W kwestii samego trunku, jeśli mówimy głośno hasło Somloi Apatsagi, to odzewem jest SERCE i JAKOŚĆ. Kolor wina jest niczym złota jedenastka Gusztavá Sebesa, trenera tych wspaniałych chłopców z Ferencem Puskasem na czele. W nosie kręcą się na przemian aromaty plastra miodu, krzemienia, siana, dojrzałych gruszek, suszonych bananów, cukierków „Werther’s”, herbatników – zapachy ewoluowały w miarę „chwytania” temperatury. Podniebienie to ponownie dojrzałe gruszki, prażone jabłko, morele, wszystko to doprawione cytrusami i skórką limonki. Kwasowość średnia, finisz dłuższy niż tunel na zakopiance. Tak, to jest wino warte grzechu!

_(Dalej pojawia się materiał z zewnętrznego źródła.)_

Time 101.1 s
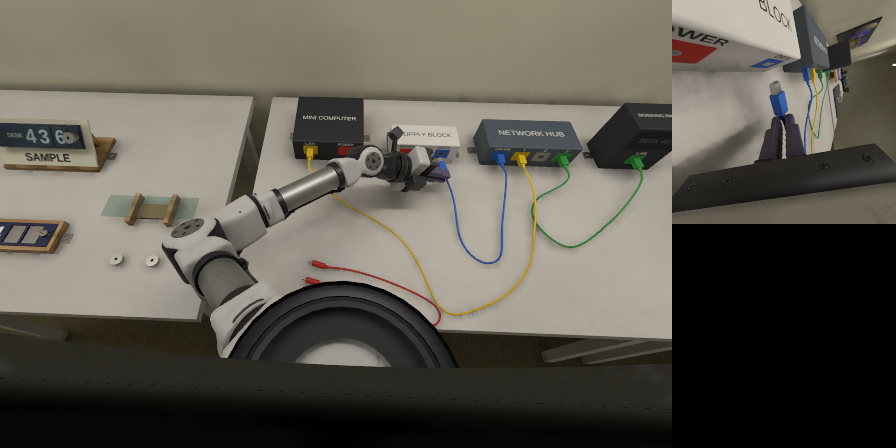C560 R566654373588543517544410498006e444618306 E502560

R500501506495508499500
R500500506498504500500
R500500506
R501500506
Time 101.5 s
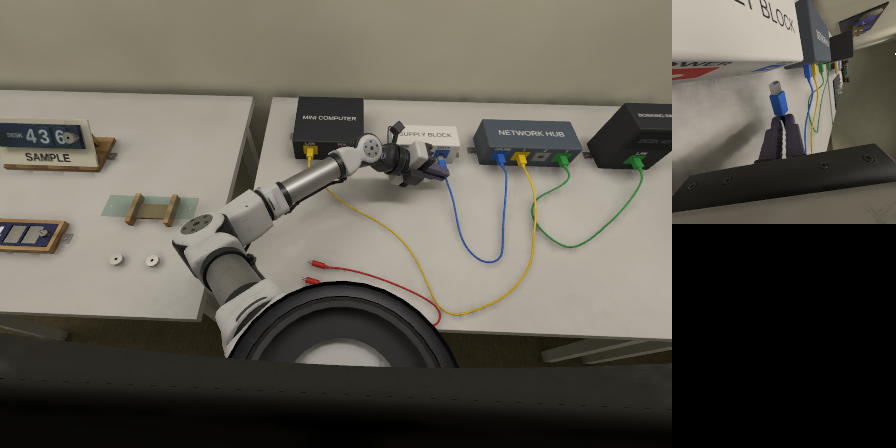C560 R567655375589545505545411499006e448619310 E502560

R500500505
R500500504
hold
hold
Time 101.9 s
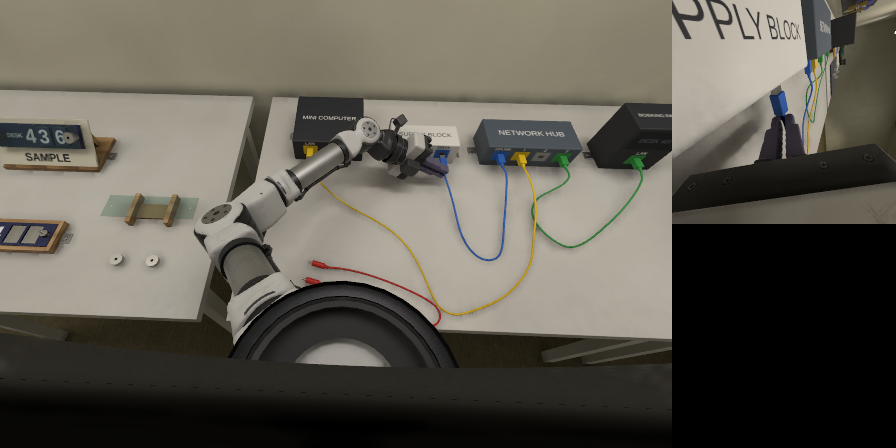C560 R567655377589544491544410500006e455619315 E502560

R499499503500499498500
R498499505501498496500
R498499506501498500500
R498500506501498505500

11 listopada w Polsce to Święto Niepodległości, ale także imieniny Marcina i Bartosza. Postanowiliśmy w tym polskim dniu połączyć węgierskiego furminta z japońskim sushi przygotowanym przez ukraińskiego sushi-mastera. Furmint przyjemnie gładził język i gardło po kolejnych kęsach sushi z sosem sojowym i dodatkiem pikantnego wasabi. Jeśli chodzi o łączenie krajów i kontynentów to jednego popołudnia zrobiliśmy więcej dobrego niż tuziny polityków debatujących tygodniami na forum ONZ.
Opinie
Na razie nie ma opinii o produkcie.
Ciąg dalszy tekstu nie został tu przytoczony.